Monitor unit
A monitor unit (MU) is a measure of machine output from a clinical accelerator for radiation therapy such as a linear accelerator or an orthovoltage unit. Monitor units are measured by monitor chambers, which are ionization chambers that measure the dose delivered by a beam and built into the treatment head of radiotherapy linear accelerators.
Linear accelerators are calibrated to give a particular absorbed dose under particular conditions, although the definition and measurement configuration will vary between centers.
The most common definitions are:[1]
- The monitor chamber reads 100 MU when an absorbed dose of 1 gray (100 rads) is delivered to a point at the depth of maximum dose in a water-equivalent phantom whose surface is at the isocentre of the machine (i.e. usually at 100 cm from the source) with a field size at the surface of 10 cm × 10 cm.

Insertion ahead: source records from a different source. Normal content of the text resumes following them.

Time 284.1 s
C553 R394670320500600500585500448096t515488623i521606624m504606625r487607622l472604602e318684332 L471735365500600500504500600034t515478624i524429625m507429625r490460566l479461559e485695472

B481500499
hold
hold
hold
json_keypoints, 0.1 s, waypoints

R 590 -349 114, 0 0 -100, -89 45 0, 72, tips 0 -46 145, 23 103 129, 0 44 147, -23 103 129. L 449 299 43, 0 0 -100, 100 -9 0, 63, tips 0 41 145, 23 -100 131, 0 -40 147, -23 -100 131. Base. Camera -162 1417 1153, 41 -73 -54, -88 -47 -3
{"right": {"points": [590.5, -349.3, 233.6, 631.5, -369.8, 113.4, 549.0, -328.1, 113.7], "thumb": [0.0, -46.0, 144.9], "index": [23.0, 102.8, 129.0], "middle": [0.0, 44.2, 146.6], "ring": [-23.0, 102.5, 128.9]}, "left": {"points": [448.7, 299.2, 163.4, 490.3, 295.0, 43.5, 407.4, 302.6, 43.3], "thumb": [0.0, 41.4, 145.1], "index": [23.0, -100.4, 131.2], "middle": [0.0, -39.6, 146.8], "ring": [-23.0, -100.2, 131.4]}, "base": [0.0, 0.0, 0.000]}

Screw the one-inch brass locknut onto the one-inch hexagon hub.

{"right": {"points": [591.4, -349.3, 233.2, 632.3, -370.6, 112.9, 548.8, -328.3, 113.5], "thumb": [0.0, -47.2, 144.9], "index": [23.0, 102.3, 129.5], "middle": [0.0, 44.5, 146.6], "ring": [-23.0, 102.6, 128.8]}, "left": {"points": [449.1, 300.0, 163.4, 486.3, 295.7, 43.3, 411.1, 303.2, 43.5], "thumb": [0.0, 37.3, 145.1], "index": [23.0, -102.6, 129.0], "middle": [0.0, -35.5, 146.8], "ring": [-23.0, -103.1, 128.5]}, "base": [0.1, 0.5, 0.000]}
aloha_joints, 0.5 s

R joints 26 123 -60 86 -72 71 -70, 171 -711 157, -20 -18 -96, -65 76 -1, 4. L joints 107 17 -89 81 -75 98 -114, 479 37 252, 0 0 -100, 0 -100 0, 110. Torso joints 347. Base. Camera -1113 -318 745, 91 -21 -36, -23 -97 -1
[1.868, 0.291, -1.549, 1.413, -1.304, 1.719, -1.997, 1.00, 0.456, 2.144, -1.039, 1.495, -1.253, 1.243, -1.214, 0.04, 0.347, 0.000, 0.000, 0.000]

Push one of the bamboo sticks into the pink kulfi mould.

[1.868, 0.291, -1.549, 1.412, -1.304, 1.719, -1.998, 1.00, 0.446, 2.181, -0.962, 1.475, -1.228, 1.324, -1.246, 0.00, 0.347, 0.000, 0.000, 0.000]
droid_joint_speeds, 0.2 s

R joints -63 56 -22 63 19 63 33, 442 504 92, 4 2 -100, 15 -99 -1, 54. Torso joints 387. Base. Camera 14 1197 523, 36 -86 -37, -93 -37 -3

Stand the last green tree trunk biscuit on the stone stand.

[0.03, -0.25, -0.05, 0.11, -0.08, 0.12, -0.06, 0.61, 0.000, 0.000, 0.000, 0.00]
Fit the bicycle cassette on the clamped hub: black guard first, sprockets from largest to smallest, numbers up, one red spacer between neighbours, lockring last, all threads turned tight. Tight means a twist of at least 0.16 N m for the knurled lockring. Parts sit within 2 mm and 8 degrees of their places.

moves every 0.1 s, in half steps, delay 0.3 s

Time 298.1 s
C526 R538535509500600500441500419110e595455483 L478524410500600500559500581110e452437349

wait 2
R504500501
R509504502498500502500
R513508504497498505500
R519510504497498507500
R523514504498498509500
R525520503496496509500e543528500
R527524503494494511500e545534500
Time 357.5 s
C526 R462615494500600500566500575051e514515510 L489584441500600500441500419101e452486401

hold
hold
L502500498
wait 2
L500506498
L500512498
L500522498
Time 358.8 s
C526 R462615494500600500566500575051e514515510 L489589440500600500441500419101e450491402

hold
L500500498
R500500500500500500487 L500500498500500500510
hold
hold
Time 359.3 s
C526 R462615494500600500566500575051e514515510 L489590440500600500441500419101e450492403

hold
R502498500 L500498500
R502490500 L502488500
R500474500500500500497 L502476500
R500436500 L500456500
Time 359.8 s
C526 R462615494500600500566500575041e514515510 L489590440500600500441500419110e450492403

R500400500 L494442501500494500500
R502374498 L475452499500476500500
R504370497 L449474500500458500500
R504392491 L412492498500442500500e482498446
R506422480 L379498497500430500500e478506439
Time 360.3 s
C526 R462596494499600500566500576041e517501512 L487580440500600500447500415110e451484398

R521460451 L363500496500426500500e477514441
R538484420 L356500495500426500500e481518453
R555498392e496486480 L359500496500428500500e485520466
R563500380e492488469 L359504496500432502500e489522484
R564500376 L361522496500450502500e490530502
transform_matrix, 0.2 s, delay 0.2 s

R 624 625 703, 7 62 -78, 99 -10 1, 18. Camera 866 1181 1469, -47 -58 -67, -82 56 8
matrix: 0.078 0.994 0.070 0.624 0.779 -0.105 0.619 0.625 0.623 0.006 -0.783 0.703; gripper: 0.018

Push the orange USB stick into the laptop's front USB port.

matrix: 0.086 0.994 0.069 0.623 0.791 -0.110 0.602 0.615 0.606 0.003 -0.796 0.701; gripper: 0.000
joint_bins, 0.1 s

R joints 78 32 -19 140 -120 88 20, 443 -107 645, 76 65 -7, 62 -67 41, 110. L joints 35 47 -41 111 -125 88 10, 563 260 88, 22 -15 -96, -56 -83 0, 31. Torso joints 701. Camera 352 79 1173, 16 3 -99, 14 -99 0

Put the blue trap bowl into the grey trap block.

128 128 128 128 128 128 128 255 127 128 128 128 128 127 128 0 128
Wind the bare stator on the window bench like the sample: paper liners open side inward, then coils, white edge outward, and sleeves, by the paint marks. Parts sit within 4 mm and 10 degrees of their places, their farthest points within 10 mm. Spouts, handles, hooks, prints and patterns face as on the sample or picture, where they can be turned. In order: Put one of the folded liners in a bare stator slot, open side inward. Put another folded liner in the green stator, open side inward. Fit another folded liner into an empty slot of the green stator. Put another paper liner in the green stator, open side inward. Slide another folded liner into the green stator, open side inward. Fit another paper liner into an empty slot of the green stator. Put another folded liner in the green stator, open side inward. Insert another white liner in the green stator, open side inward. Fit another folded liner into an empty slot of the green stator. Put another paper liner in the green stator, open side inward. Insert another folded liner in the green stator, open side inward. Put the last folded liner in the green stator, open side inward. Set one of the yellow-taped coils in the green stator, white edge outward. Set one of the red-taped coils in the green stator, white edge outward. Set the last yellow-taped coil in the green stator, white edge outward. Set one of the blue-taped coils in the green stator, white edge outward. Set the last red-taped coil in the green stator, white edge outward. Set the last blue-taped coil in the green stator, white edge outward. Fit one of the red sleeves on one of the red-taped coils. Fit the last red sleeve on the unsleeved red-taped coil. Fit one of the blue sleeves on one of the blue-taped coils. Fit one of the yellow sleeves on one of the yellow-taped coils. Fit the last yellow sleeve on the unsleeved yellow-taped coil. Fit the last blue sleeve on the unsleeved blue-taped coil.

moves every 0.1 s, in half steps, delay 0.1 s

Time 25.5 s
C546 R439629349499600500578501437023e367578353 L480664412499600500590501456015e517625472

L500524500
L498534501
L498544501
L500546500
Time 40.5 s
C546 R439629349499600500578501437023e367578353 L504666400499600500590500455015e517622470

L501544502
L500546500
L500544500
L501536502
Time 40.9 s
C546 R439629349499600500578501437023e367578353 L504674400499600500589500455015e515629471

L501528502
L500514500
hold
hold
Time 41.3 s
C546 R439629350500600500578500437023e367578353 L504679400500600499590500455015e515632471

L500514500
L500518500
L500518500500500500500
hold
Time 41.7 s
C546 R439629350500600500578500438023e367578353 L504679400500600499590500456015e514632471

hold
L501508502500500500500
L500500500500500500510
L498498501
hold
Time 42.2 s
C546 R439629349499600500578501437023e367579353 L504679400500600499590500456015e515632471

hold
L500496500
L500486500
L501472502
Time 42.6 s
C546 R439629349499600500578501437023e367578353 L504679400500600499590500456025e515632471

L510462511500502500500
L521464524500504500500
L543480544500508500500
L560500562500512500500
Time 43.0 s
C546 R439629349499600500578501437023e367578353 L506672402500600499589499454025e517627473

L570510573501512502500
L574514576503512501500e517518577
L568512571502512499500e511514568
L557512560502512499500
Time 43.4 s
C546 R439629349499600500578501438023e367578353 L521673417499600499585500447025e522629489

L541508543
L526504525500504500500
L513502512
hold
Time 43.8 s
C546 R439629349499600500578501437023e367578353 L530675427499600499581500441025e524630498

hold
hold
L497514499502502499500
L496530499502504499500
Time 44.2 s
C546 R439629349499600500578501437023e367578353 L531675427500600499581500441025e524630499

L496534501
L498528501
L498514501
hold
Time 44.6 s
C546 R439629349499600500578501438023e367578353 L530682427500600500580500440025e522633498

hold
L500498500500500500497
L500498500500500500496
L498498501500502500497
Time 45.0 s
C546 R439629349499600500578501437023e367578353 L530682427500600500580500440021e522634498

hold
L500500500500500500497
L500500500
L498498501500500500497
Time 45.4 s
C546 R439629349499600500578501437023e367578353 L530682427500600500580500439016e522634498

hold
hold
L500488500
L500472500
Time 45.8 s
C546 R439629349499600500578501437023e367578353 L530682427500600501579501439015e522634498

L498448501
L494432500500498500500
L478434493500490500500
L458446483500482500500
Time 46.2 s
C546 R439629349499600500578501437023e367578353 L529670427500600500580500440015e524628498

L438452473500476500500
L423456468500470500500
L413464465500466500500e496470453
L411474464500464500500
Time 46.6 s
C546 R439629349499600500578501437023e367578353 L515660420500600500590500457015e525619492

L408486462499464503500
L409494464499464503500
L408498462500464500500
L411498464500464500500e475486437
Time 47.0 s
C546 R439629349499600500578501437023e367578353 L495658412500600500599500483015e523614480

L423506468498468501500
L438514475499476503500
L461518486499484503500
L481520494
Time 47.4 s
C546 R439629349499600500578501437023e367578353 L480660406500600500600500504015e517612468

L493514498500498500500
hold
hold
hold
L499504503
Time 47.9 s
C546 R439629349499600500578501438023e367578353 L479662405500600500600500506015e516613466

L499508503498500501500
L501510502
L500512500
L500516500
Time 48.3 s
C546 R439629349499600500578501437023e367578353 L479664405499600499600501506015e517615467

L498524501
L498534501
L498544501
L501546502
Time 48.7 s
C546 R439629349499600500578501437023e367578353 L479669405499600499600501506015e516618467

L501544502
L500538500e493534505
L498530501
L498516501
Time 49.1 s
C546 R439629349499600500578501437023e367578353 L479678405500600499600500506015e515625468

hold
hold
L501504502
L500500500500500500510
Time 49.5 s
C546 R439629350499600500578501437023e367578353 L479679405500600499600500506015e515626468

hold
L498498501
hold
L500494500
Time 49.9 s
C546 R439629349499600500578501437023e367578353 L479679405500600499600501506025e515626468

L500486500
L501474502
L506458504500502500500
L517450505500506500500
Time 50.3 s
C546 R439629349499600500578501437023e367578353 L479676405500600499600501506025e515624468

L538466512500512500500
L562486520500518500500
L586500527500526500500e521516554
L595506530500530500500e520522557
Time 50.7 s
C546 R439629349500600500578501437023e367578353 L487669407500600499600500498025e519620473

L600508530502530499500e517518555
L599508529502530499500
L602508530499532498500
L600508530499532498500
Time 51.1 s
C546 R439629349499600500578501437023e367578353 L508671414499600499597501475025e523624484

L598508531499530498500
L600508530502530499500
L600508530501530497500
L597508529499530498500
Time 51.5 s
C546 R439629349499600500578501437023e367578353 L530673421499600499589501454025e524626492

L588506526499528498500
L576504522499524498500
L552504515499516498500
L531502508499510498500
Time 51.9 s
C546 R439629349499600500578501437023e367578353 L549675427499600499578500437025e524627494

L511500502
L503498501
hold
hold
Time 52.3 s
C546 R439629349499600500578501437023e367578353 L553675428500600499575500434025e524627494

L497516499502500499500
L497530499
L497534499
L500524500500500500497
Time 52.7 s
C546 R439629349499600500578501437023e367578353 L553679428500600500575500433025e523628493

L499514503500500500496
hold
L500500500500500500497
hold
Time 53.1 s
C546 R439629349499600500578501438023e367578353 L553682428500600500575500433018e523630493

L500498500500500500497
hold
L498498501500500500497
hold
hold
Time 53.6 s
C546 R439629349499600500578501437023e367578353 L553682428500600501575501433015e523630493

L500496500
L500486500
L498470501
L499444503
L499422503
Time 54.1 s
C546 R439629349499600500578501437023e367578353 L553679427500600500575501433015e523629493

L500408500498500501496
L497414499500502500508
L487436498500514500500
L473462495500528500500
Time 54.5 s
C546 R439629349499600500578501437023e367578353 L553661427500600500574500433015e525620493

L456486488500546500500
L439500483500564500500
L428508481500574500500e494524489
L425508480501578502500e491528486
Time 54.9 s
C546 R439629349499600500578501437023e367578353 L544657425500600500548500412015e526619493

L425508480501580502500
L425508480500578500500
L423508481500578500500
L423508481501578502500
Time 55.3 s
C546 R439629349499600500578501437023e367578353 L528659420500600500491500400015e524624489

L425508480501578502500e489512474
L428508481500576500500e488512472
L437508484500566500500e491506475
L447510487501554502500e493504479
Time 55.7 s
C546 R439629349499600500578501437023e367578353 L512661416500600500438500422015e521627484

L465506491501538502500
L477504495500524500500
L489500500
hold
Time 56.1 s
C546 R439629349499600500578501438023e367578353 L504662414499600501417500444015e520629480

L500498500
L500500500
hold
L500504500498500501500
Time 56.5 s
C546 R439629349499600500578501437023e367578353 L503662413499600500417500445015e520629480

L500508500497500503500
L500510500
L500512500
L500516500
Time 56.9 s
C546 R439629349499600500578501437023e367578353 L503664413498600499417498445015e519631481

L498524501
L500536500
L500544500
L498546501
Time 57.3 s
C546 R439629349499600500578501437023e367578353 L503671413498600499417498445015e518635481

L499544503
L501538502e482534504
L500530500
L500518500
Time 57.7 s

- The monitor chamber reads 100 MU when an absorbed dose of 1 Gy (100 rad) is delivered to a point at a given depth in the phantom with the surface of the phantom positioned so that the specified point is at the isocentre of the machine and the field size is 10 cm × 10 cm at the isocentre.
Some linear accelerators are calibrated using source-to-axis distance (SAD) instead of source-to-surface distance (SSD), and calibration (monitor unit definition) may vary depending on hospital custom.
Early radiotherapy was performed using "constant SSD" treatments, and so the definition of monitor unit was adopted to reflect this calibration geometry.
Modern radiotherapy is performed using isocentric treatment plans, so newer definitions of the monitor unit are based on geometry at the isocentre based on the source-to-axis distance (SAD).